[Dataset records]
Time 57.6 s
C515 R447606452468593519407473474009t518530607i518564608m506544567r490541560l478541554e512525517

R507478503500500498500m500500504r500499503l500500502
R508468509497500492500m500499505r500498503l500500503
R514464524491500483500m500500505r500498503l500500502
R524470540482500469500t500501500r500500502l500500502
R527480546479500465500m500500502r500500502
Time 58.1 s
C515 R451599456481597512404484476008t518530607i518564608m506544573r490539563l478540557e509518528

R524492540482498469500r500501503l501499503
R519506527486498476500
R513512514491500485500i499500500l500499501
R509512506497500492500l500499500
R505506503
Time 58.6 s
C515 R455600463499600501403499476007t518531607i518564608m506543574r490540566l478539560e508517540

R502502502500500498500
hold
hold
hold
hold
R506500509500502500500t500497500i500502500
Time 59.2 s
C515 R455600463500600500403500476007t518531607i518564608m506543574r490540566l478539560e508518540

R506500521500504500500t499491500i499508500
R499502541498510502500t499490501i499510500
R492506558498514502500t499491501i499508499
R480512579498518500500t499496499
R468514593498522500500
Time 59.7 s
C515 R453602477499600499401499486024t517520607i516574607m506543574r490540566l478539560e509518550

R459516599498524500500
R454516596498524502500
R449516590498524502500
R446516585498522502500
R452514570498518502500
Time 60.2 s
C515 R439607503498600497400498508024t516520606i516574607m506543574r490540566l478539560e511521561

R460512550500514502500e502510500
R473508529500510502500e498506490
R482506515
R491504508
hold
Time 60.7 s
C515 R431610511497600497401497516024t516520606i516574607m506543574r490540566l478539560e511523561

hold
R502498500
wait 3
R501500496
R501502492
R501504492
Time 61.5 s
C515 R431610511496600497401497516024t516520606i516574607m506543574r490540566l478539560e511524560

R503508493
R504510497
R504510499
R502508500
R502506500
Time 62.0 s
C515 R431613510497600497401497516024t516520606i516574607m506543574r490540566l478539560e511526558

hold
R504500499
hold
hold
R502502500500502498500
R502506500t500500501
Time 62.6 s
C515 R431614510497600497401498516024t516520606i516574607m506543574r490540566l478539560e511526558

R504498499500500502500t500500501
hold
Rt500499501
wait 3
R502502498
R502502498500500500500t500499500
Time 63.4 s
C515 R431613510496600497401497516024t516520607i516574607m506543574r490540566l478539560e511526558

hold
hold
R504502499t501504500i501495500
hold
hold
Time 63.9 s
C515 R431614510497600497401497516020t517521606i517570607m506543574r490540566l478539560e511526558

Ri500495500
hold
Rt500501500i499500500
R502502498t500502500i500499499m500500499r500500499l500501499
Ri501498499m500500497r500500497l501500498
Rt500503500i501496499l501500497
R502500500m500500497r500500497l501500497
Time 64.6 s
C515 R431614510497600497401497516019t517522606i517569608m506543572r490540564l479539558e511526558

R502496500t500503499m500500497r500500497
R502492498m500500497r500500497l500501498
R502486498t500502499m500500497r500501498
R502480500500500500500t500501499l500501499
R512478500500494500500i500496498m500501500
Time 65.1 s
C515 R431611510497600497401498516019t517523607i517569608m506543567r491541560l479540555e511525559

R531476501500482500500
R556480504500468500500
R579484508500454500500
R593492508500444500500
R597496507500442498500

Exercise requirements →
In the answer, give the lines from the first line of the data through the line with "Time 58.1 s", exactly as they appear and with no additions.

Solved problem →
Time 57.6 s
C515 R447606452468593519407473474009t518530607i518564608m506544567r490541560l478541554e512525517

R507478503500500498500m500500504r500499503l500500502
R508468509497500492500m500499505r500498503l500500503
R514464524491500483500m500500505r500498503l500500502
R524470540482500469500t500501500r500500502l500500502
R527480546479500465500m500500502r500500502
Time 58.1 s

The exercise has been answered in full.